<RobertNicholas[m>
And trying to implement the differed registers from the ruby end
<enebo[m]>
Robert Nicholas: put '&' in front of ->
<enebo[m]>
I think you are passing the lambda as a parameter and not a block parameter
<RobertNicholas[m>
if that's all it is 🤦♂️
<enebo[m]>
@BLOCKS.register("bigboi") { @block }
<enebo[m]>
lambda is good to prevent arity mismatches but I think an ordinary proc may work better here
<RobertNicholas[m>
hmm no dice there either, it compiles and boots but am not actually seeing blocks getting registered (and showing up in game) gonna need to debug a bit more but thanks for pushing me the right direction :)
<enebo[m]>
I think based on what the API said the snippet above should work unless somehow it is something with the lifecycle of Example going away before the API calls .get()
<enebo[m]>
Perhaps putting a puts/log in there can also tell you if you see it being called
<enebo[m]>
So this appears to want a class which has annotations. even if you to Example.java_class this class will have no annotations to process.

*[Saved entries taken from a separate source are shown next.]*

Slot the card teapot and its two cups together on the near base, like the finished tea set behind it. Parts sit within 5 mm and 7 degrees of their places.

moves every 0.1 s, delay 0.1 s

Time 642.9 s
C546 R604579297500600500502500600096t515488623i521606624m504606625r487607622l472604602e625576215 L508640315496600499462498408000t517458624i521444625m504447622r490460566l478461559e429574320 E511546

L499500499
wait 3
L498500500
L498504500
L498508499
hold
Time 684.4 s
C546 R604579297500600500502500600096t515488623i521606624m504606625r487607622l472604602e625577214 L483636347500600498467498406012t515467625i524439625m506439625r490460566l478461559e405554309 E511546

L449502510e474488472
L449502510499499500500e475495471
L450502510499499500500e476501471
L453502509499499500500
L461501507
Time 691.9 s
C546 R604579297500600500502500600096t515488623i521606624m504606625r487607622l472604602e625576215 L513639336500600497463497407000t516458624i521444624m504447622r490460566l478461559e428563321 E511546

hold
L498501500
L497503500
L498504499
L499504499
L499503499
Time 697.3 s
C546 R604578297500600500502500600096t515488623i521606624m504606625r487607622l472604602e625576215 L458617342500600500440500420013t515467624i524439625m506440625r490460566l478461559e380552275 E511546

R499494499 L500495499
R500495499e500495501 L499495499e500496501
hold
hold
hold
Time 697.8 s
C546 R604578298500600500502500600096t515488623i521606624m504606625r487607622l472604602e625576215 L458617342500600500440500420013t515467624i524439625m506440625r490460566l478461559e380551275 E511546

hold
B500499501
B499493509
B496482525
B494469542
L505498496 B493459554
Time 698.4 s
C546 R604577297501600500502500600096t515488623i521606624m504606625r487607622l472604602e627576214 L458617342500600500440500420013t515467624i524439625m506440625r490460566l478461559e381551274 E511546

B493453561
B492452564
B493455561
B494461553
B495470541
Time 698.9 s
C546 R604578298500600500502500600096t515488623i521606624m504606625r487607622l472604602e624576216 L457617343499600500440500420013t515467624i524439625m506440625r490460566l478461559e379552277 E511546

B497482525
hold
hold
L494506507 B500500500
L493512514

I am not sure how the example related to RubyCore but I am guessing at some level you will have a java type which has some basic annotations which represent what Example will be or something like that?
<enebo[m]>
This brings back some nightmares in bukkit and bootstrapping but bukkit was not so anno heavy so it was easier (I am guessing so anyways)
<RobertNicholas[m>
sorry got pulled away
<RobertNicholas[m>
you're right, that explains why it's not working
<RobertNicholas[m>
I was hoping to get around the old method which also had a problem because of annotations but it looks like I'm going to have to write some type of bridge
<RobertNicholas[m>
I think what I'll probably do is implement the registries in java and just have ruby able to call them to add things to them
<RobertNicholas[m>
the hope was to have the java layer eventually be completely separate so I wouldn't have to maintain a java layer, and ruby layer of the same thing, and to leave more room for other libraries (e.g. fabric / sponge support would mean just adding a new file for each with the appropriate java_imports)
<RobertNicholas[m>
what blocks jruby from supporting annotations? Am curious if there'd be a way it could, e.g. defining a @annotations variable in the class object that gets translated. Even if it meant each function / class with an annotation needed specified manually somewhere it'd be cool to have it
<RobertNicholas[m>
update, turns out you were right about the cause before
<RobertNicholas[m>
I moved the differed registers into the java side then tried to add to them from the ruby side and now the error isn't being splat
<RobertNicholas[m>
"org.jruby.embed.InvokeFailedException: java.lang.IllegalStateException: Cannot register new entries to DeferredRegister after RegistryEvent.Register has been fired."